BRAIN BACKUP PLAN?
Begins with having a cognitive reserve! Think of cognitive reserve as your brain’s ability to improvise and find alternative ways to get a job done. It reflects how agile your brain is at drawing on skills and capacities to solve problems and cope with challenges. Cognitive reserve is developed by your lifetime of education and curiosity.
A “cognitive backup plan” is your brain being like a well-used walking path, rather than a network of trails in a park. If you only ever walk the same single path, it works well—until something blocks it and you fall? Then you can be stuck. But if you’ve explored many different trails over time, you have other options. If one path is closed, your brain can naturally shift to another and keep moving forward.
That’s what cognitive reserve does for your brain.

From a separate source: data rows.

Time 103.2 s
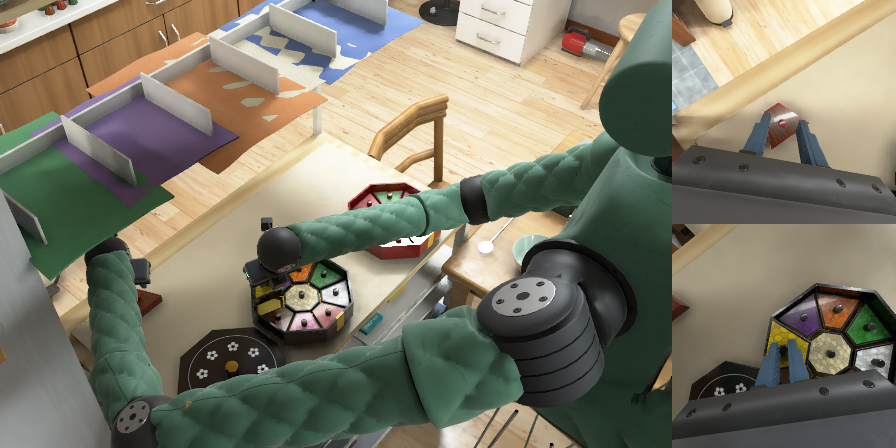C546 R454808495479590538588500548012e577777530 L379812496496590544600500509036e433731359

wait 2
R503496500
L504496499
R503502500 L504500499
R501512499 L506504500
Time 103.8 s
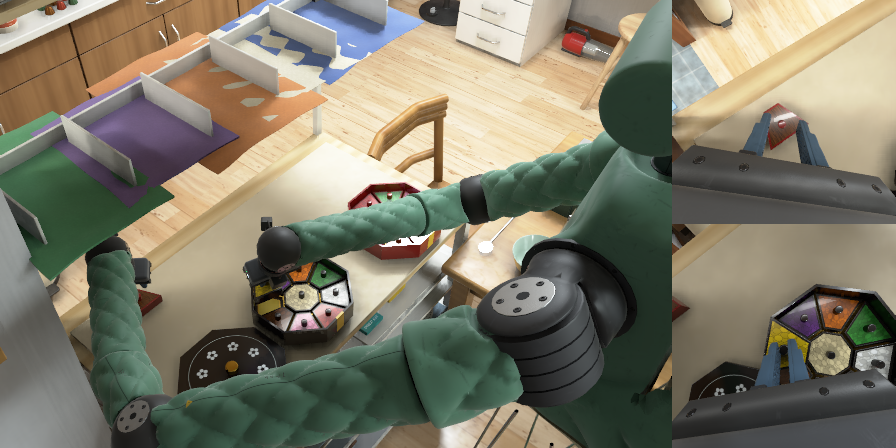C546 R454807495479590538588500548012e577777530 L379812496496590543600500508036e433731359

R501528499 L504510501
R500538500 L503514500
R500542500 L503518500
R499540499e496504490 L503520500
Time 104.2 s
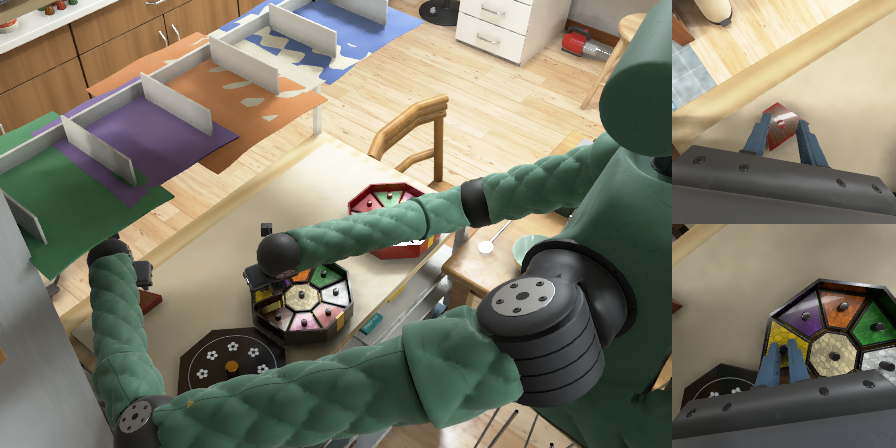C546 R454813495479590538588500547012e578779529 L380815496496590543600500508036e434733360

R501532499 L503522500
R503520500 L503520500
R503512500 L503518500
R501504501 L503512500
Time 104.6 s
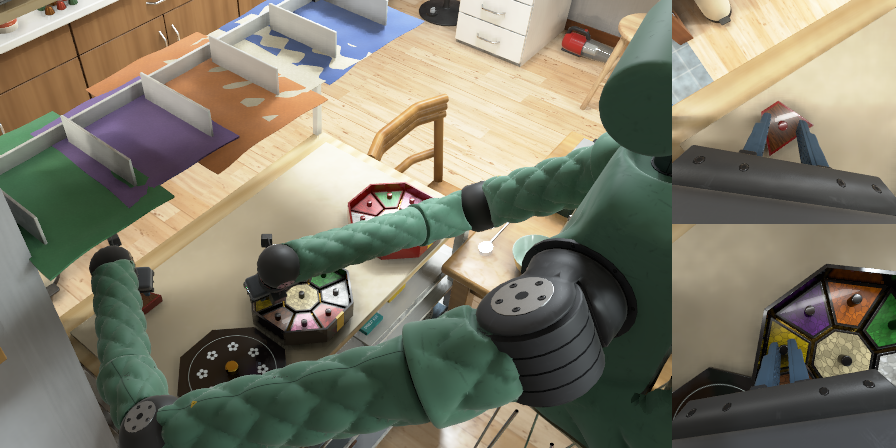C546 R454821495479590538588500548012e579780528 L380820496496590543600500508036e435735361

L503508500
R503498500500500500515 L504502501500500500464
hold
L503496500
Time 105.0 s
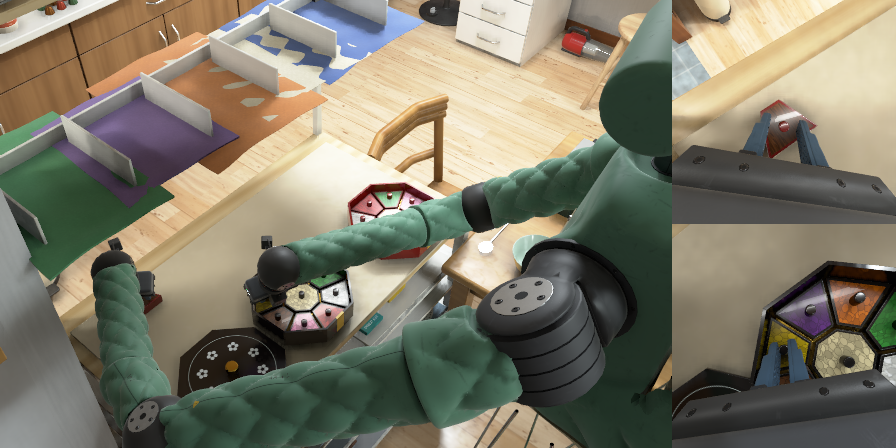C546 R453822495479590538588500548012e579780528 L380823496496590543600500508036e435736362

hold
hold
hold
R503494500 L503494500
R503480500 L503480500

It builds multiple pathways for thinking, remembering, and problem-solving. So, when conditions like Alzheimer’s disease, Parkinson’s disease, multiple sclerosis, stroke, or overwhelming stress affect certain areas, your brain can “reroute” using other connections you’ve built over time.

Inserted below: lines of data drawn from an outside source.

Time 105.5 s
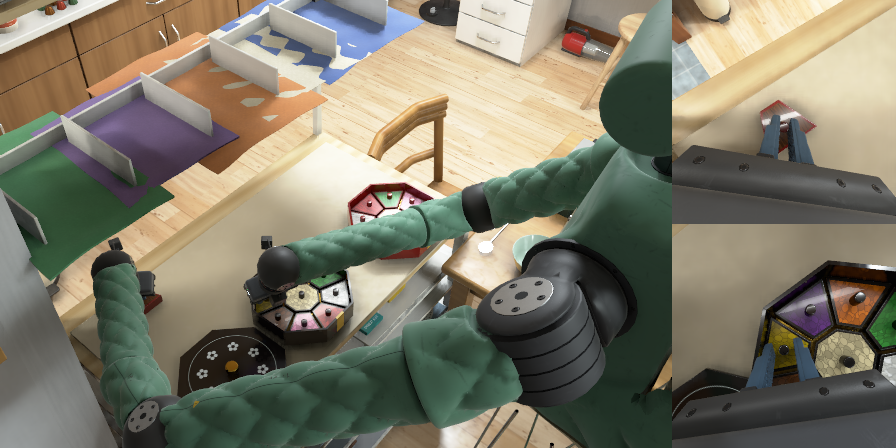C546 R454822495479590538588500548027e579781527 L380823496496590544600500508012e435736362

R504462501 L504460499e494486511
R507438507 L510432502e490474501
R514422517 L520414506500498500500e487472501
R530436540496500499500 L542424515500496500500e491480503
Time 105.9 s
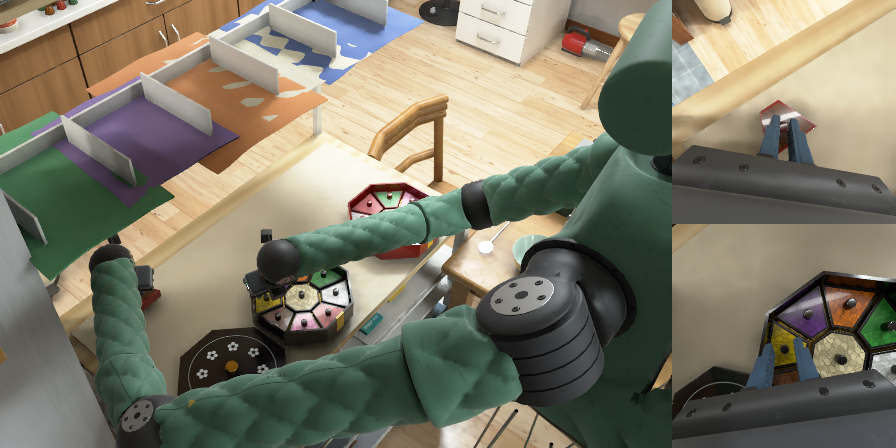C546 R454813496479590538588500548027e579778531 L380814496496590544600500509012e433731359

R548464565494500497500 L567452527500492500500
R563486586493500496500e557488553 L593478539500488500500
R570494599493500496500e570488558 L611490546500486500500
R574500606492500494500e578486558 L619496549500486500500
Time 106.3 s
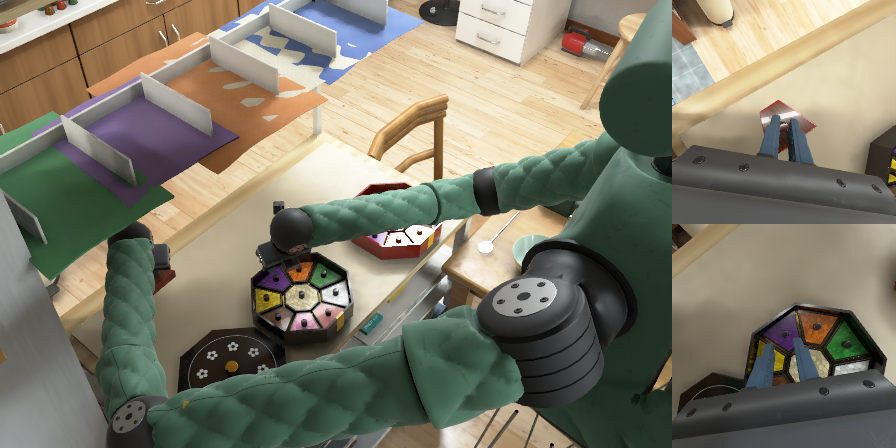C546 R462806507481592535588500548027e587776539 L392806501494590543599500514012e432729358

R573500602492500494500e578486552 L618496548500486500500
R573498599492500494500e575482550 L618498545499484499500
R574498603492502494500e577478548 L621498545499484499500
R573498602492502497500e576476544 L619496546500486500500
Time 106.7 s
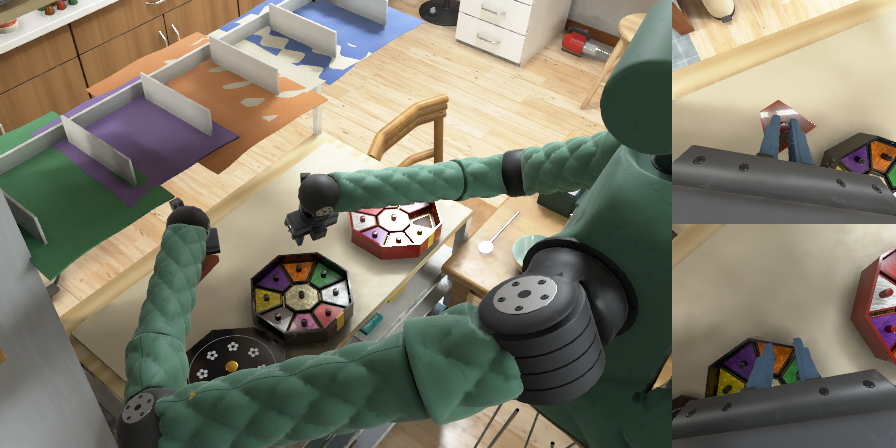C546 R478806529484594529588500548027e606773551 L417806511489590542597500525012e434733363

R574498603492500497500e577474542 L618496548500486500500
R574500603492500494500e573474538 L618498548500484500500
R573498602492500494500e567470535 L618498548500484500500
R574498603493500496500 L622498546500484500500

The heart of our brain health and cognitive fitness program requires lifestyle changes. Researchers at Harvard Medical School have identified six CORNERSTONES for any effective brain health and cognitive fitness program.
Step 1: Mix in a plant-based diet to get 50-60 grams of protein a day.

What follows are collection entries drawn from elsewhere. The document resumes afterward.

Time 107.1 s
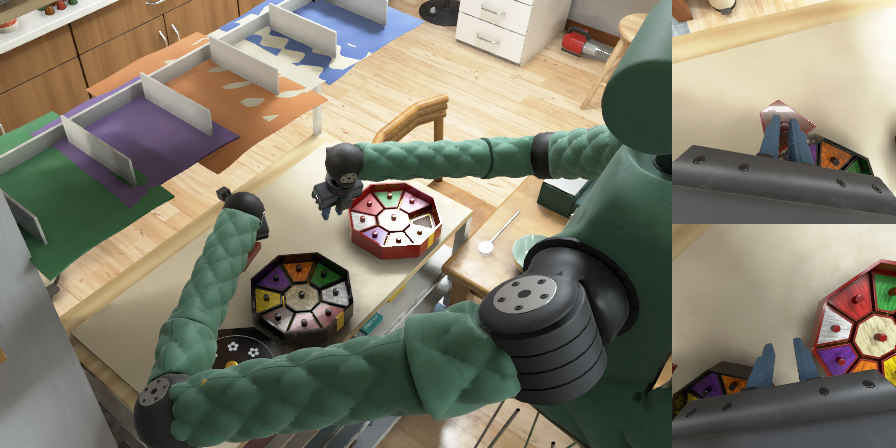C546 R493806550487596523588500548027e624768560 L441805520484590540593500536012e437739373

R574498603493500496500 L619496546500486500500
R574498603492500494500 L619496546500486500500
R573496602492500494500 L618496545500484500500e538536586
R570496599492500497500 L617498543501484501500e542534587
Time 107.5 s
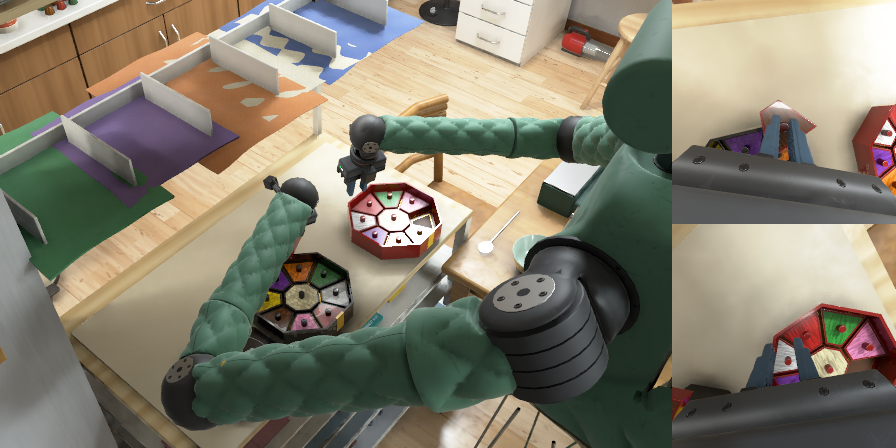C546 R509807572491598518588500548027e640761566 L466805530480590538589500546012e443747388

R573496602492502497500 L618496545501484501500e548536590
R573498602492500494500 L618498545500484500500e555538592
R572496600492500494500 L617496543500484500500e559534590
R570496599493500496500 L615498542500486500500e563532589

Step 2: Exercise regularly. A sedentary lifestyle WILL shorten your life.
Step 3: Get enough sleep, 7 + hours, enough to get your brain into restorative REM sleep
Step 4: Manage your stress. BREATHE, call someone to ask “How are You”
Do random acts of kindness EVERY DAY Secret ones bring best reward.
Step 5: Do NOT isolate! Nurture social contacts BE ENGAGED in your Life
Step 6: Continue to challenge your brain. Do something every day with your non-dominant hand. PRACTICE EVERY DAY! Rinse and Repeat!
These factors are equal parts of a cohesive plan—they don’t work in isolation. Simply eating more fiber or adding a morning walk to your routine isn’t enough to forestall mental decline. Instead, exercise, diet, sleep, stress management, social interaction, and mental stimulation work in CONCERT to yield the best results.